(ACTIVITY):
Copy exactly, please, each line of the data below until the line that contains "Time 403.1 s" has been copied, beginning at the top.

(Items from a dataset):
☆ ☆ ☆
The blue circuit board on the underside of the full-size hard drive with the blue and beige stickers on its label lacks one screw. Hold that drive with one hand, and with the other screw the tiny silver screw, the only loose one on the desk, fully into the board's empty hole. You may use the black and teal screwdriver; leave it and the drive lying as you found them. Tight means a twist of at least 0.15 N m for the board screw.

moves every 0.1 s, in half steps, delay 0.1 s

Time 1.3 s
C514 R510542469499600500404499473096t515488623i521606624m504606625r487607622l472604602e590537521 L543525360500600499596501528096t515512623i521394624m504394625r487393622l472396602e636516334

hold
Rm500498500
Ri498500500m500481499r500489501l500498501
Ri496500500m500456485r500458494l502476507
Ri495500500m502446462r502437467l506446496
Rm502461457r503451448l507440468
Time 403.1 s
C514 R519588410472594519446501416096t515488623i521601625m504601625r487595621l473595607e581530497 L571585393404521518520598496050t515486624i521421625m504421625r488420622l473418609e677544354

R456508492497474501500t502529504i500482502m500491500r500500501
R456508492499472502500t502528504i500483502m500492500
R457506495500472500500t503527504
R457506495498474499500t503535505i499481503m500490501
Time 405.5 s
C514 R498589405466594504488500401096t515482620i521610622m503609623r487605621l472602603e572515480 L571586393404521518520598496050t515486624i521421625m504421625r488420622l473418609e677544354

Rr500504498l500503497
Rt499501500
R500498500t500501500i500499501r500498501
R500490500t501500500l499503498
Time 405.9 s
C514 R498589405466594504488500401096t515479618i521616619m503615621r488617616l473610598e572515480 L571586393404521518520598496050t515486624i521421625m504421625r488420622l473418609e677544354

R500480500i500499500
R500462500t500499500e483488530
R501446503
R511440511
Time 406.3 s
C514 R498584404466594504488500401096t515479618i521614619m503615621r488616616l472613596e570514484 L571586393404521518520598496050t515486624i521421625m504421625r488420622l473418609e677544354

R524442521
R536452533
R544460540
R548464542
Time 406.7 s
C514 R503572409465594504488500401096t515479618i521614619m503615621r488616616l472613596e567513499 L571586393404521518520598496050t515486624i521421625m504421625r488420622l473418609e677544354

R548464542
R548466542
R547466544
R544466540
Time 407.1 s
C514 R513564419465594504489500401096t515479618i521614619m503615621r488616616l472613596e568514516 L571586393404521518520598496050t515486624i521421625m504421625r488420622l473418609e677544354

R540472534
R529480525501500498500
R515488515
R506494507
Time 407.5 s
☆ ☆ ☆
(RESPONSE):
The blue circuit board on the underside of the full-size hard drive with the blue and beige stickers on its label lacks one screw. Hold that drive with one hand, and with the other screw the tiny silver screw, the only loose one on the desk, fully into the board's empty hole. You may use the black and teal screwdriver; leave it and the drive lying as you found them. Tight means a twist of at least 0.15 N m for the board screw.

moves every 0.1 s, in half steps, delay 0.1 s

Time 1.3 s
C514 R510542469499600500404499473096t515488623i521606624m504606625r487607622l472604602e590537521 L543525360500600499596501528096t515512623i521394624m504394625r487393622l472396602e636516334

hold
Rm500498500
Ri498500500m500481499r500489501l500498501
Ri496500500m500456485r500458494l502476507
Ri495500500m502446462r502437467l506446496
Rm502461457r503451448l507440468
Time 403.1 s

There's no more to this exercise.